Das Bundesasylamt hat richtig erkannt, das hinsichtlich des Hauptantrages auf Gewährung des Status des Asylberechtigten eine entschiedene Sache vorliegt, da der Berufungswerber keinerlei Fluchtgründe vorgebracht hatte, die sich nicht auf die bereits rechtskräftig abgewiesenen Fluchtgründe aus dem Hauptverfahren beziehen. Allerdings hat es das Bundesasylamt unterlassen, zu ermitteln, ob hinsichtlich des Eventualantrages auf Gewährung des Status des Subsidiär Schutzberechtigten, der im Gegensatz zur Rechtslage im Regime des AsylG 1997 ebenfalls zu prüfen ist, eine neue Sache vorliegt. Wenn der Berufungswerber wirklich an den behaupteten Erkrankungen leiden sollte, wäre im Rahmen einer inhaltlichen Überprüfung des Eventualantrags festzustellen, ob die Zurückweisung, Zurückschiebung oder Abschiebung gegen Art. 3 EMRK verstoßen würde, zumal im gesamten Erstverfahren - mangels damaliger Relevanz - keine Feststellungen zur Krankenversorgung in China vorgenommen wurden.

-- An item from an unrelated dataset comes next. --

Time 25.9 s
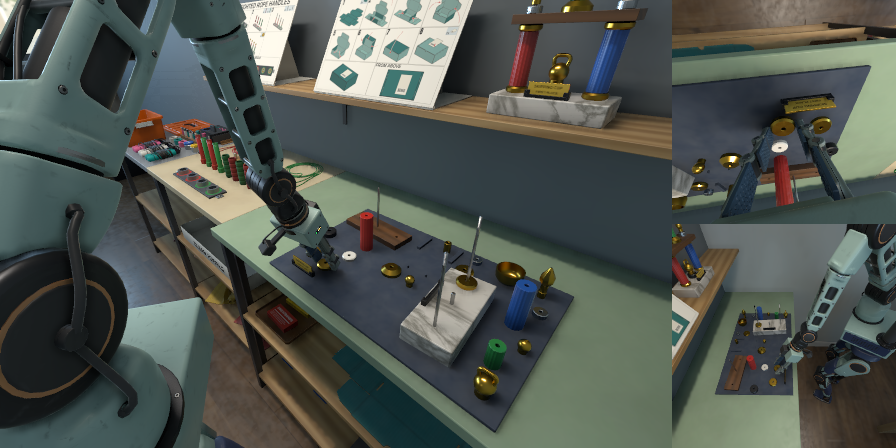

Das Bundesasylamt wird daher festzustellen haben, ob eine solch schwere Erkrankung vorliegt, die - so sie unbehandelt bliebe - die Zurückweisung, Zurückschiebung oder Abschiebung des Berufungswerbers im Hinblick auf die Judikatur des EGMR mit einer Verletzung von Art. 3 EMRK belasten würde, da der Berufungswerber diesfalls in eine hoffnungslose Lage kommen könnte. Nur wenn dies der Fall wäre, wäre im Rahmen eines inhaltlichen Verfahrens über den Eventualantrag die Frage zu prüfen, ob ein reales Risiko besteht, dass der Berufungswerber in China in eine solche hoffnungslose Lage kommen würde oder ob eine entsprechende Krankenbehandlung erfolgen könne.
Da der Spruch des Bundesasylamtes den Antrag jedoch gänzlich zurückweist und nicht zwischen Haupt- und Eventualantrag unterscheidet, musste der gesamte Bescheid behoben werden, es war daher spruchgemäß zu entscheiden.
Es war daher spruchgemäß zu entscheiden.